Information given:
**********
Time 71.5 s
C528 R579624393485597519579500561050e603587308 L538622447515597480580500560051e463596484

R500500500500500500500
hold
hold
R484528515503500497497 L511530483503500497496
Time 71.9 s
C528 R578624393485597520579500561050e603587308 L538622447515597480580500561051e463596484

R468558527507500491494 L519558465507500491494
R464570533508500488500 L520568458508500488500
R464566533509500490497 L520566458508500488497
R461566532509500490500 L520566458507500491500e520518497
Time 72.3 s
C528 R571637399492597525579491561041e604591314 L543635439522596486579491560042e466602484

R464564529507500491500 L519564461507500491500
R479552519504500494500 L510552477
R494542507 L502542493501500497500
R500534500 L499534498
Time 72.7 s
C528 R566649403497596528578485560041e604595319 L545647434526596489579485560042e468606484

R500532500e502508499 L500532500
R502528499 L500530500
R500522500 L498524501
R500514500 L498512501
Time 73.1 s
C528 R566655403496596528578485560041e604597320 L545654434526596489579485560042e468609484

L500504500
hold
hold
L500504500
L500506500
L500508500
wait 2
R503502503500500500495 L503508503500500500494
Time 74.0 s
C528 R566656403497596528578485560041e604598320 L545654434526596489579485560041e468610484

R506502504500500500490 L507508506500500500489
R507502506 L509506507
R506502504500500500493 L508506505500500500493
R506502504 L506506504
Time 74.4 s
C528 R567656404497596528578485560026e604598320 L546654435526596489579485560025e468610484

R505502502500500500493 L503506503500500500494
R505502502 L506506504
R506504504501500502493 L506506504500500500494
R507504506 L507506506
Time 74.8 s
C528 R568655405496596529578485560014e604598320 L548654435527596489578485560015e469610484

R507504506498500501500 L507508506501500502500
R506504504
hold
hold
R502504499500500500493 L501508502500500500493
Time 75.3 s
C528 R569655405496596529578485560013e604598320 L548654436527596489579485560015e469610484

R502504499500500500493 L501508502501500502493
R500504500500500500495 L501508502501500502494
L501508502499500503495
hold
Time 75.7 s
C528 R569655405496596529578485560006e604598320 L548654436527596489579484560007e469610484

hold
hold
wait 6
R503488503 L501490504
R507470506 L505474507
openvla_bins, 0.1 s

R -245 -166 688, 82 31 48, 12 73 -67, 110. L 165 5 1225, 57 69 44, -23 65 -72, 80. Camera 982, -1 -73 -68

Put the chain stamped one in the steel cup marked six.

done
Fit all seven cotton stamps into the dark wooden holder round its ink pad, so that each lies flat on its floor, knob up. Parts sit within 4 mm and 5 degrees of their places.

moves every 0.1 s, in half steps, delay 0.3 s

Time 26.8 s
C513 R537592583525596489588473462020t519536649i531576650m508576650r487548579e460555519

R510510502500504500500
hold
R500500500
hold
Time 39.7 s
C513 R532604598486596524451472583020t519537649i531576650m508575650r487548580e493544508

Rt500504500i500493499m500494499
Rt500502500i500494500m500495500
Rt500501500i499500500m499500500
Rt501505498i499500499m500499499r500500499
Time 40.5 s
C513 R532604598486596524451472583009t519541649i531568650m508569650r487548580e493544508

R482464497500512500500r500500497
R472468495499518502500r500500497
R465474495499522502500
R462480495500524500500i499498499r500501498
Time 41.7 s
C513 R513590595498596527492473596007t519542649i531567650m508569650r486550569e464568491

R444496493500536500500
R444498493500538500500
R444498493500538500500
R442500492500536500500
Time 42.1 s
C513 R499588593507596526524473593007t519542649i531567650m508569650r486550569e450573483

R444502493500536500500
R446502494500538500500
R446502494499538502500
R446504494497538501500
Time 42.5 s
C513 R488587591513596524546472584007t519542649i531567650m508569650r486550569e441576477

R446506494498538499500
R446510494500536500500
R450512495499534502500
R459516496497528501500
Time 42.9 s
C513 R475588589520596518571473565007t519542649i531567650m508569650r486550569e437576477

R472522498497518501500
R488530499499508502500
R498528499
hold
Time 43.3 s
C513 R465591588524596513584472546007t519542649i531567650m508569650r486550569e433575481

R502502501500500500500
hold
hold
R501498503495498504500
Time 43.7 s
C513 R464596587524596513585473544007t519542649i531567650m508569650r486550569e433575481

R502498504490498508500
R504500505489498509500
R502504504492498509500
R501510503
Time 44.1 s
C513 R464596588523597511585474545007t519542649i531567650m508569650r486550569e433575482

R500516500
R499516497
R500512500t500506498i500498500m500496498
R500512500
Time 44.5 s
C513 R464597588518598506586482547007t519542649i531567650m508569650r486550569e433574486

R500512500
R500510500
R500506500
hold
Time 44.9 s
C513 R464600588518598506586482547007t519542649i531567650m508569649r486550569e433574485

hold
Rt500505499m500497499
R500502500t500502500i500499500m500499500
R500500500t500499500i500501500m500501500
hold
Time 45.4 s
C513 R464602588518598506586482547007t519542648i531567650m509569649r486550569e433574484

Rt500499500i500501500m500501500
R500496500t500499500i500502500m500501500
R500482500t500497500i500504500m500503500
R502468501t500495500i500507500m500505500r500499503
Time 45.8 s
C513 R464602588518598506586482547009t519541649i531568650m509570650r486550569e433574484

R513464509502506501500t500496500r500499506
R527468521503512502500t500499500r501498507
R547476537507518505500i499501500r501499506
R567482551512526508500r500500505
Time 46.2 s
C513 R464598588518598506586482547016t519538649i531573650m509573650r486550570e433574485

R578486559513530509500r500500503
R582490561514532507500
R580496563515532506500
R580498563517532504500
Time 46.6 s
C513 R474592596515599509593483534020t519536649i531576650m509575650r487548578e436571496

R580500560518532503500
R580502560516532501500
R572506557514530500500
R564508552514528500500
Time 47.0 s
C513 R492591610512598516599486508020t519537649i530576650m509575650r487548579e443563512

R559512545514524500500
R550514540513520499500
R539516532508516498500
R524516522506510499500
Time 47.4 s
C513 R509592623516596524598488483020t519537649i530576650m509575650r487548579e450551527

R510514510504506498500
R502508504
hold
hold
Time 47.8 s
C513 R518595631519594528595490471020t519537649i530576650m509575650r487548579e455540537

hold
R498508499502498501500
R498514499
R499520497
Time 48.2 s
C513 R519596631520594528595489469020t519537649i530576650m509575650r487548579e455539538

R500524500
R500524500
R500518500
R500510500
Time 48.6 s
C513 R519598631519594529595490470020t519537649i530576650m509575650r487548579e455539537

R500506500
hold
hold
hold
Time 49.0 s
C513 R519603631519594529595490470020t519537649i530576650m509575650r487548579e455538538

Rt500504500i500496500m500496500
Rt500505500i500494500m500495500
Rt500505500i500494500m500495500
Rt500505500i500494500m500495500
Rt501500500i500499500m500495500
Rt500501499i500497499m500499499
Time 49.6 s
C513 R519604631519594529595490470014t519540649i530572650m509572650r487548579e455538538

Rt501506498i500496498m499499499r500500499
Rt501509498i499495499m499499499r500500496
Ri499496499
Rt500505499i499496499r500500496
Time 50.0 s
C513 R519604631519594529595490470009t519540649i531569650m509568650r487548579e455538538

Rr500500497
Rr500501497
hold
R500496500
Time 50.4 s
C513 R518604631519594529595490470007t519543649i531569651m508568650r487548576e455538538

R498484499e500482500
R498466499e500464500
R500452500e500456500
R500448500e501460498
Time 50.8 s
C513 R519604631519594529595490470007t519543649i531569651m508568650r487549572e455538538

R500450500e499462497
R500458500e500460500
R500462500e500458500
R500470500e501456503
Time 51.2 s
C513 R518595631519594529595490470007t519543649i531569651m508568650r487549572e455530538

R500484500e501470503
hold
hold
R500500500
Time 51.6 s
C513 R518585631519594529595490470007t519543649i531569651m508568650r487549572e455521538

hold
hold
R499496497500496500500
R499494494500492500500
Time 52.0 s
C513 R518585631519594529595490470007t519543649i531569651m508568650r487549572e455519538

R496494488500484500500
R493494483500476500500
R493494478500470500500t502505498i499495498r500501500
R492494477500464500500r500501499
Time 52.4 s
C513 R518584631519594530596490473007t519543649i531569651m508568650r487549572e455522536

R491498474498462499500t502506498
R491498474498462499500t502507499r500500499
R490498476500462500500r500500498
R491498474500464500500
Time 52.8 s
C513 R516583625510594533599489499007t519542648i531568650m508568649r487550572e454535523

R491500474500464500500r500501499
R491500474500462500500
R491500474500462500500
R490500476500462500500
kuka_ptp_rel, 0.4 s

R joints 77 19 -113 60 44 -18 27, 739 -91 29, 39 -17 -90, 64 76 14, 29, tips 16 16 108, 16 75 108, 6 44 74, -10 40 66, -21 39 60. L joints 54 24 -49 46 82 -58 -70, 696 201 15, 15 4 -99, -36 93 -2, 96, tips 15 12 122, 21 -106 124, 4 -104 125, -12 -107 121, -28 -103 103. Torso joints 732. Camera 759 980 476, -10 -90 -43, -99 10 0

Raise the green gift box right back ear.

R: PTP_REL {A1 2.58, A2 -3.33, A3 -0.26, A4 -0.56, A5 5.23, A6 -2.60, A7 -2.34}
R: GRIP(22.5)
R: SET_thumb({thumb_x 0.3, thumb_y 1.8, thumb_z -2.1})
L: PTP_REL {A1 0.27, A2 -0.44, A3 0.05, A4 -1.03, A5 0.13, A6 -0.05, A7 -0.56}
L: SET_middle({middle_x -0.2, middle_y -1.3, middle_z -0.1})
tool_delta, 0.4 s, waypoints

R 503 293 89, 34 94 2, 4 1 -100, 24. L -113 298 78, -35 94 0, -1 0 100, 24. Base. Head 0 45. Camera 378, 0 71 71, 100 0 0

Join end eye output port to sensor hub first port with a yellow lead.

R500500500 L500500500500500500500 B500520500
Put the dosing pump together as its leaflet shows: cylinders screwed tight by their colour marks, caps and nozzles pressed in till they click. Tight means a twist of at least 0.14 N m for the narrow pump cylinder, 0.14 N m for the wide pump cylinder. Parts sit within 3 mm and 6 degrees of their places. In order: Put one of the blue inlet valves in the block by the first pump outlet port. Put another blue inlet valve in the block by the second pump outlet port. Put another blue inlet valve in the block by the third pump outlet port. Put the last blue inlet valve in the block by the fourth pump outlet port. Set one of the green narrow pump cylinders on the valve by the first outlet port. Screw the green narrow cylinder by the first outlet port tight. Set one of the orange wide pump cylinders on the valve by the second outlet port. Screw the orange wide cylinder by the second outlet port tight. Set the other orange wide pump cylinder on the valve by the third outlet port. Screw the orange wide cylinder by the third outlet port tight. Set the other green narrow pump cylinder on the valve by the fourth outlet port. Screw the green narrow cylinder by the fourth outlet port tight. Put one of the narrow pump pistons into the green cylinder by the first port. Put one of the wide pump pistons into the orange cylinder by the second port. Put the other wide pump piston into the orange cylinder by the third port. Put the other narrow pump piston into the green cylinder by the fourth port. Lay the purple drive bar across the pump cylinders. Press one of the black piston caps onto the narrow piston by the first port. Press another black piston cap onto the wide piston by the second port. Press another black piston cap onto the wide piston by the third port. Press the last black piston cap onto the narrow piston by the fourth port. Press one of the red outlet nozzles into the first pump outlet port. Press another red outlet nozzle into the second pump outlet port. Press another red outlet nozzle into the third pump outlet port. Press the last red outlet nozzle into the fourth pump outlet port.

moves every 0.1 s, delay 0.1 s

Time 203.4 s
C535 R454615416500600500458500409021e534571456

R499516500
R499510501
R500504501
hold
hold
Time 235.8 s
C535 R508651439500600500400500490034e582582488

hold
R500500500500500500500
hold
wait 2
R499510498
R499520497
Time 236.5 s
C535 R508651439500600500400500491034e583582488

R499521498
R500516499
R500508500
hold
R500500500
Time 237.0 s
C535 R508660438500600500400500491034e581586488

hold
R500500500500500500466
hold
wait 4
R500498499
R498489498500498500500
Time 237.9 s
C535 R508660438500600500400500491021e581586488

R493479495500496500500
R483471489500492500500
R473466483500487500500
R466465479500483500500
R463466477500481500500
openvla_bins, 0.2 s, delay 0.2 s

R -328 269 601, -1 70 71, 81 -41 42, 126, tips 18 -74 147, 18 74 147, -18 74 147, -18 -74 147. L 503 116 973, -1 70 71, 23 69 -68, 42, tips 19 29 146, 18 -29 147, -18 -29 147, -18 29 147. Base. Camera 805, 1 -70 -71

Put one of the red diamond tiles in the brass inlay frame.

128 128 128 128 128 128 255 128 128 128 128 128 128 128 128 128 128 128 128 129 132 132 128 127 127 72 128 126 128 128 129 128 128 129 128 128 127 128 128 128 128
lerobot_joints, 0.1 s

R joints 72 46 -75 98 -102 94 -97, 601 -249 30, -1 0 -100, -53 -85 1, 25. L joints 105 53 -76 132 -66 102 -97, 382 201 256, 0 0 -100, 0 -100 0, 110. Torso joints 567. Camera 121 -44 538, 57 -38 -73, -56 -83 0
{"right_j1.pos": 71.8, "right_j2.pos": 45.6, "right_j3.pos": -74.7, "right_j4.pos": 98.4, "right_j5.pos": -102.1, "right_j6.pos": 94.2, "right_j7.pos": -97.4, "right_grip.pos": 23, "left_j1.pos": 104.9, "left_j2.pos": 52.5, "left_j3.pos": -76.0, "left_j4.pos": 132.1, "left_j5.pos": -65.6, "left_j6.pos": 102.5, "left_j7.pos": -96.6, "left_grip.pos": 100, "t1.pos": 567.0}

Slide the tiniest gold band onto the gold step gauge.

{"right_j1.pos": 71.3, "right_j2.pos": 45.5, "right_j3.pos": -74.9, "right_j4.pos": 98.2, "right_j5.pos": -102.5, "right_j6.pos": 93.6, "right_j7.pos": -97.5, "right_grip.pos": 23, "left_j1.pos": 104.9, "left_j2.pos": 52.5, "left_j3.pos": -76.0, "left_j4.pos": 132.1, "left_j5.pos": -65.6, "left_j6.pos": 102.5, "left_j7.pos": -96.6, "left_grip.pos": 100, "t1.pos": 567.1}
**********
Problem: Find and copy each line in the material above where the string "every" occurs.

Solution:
moves every 0.1 s, in half steps, delay 0.3 s
moves every 0.1 s, delay 0.1 s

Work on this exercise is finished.